Multiple sclerosis (MS) is a leading cause of incurable progressive disability in young adults caused by inflammation and neurodegeneration in the central nervous system (CNS). The capacity of microglia to clear tissue debris is essential for maintaining and restoring CNS homeostasis. This capacity diminishes with age, and age strongly associates with MS disease progression, although the underlying mechanisms are still largely elusive. Here, we demonstrate that the recovery from CNS inflammation in a murine model of MS is dependent on the ability of microglia to clear tissue debris. Microglia-specific deletion of the autophagy regulator Atg7, but not the canonical macroautophagy protein Ulk1, led to increased intracellular accumulation of phagocytosed myelin and progressive MS-like disease. This impairment correlated with a microglial phenotype previously associated with neurodegenerative pathologies. Moreover, Atg7-deficient microglia showed notable transcriptional and functional similarities to microglia from aged wild-type mice that were also unable to clear myelin and recover from disease. In contrast, induction of autophagy in aged mice using the disaccharide trehalose found in plants and fungi led to functional myelin clearance and disease remission. Our results demonstrate that a noncanonical form of autophagy in microglia is responsible for myelin degradation and clearance leading to recovery from MS-like disease and that boosting this process has a therapeutic potential for age-related neuroinflammatory conditions.

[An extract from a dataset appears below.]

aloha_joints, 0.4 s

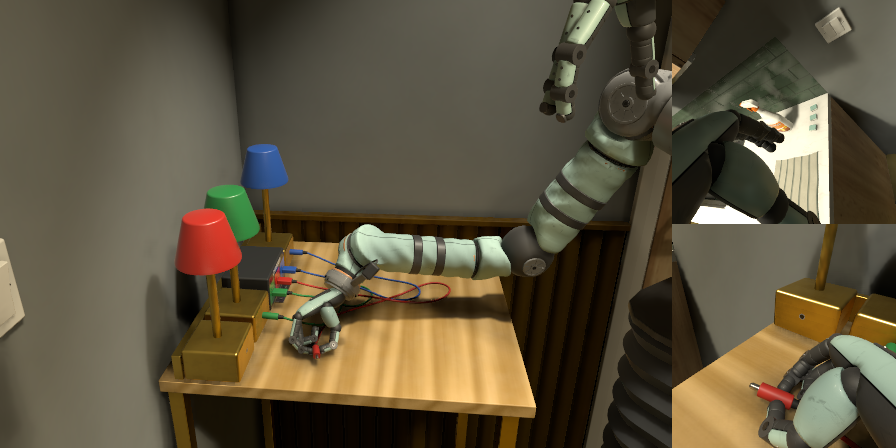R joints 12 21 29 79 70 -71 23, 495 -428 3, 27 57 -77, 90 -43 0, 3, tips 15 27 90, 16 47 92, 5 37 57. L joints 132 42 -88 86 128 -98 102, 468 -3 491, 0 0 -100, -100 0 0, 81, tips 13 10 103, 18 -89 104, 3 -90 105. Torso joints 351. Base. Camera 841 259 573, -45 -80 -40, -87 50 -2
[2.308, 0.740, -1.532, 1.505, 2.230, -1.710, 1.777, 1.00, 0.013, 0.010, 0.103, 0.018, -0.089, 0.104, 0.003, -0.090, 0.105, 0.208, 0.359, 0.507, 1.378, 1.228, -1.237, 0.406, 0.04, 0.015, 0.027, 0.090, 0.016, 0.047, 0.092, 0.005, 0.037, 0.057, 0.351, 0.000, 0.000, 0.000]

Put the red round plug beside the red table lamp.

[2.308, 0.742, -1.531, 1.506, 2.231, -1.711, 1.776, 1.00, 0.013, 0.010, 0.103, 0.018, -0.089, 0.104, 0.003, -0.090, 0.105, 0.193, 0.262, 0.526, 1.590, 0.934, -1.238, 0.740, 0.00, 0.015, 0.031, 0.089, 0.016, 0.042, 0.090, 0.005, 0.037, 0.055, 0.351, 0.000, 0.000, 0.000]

多发性硬化症 (MS) 是由中枢神经系统 (CNS) 中的炎症和神经变性引起的年轻人无法治愈的进行性残疾的主要原因。小胶质细胞清除组织碎片的能力对于维持和恢复中枢神经系统稳态至关重要。这种能力随着年龄的增长而减弱，而且年龄与 MS 疾病进展密切相关，尽管其潜在机制仍然在很大程度上难以捉摸。在这里，我们证明了 MS 小鼠模型中 CNS 炎症的恢复取决于小胶质细胞清除组织碎片的能力。自噬调节因子Atg7 的小胶质细胞特异性缺失，但不是典型的巨自噬蛋白Ulk1，导致吞噬髓鞘的细胞内积累增加和进行性 MS 样疾病。这种损伤与先前与神经退行性疾病相关的小胶质细胞表型相关。此外，Atg7- 缺陷的小胶质细胞显示出与来自老年野生型小鼠的小胶质细胞显着的转录和功能相似性，这些小鼠也无法清除髓鞘并从疾病中恢复。相比之下，使用在植物和真菌中发现的二糖海藻糖诱导老年小鼠的自噬导致功能性髓鞘清除和疾病缓解。我们的结果表明，小胶质细胞中一种非典型的自噬形式负责髓鞘降解和清除，从而导致 MS 样疾病的恢复，并且促进这一过程具有治疗年龄相关神经炎症疾病的潜力。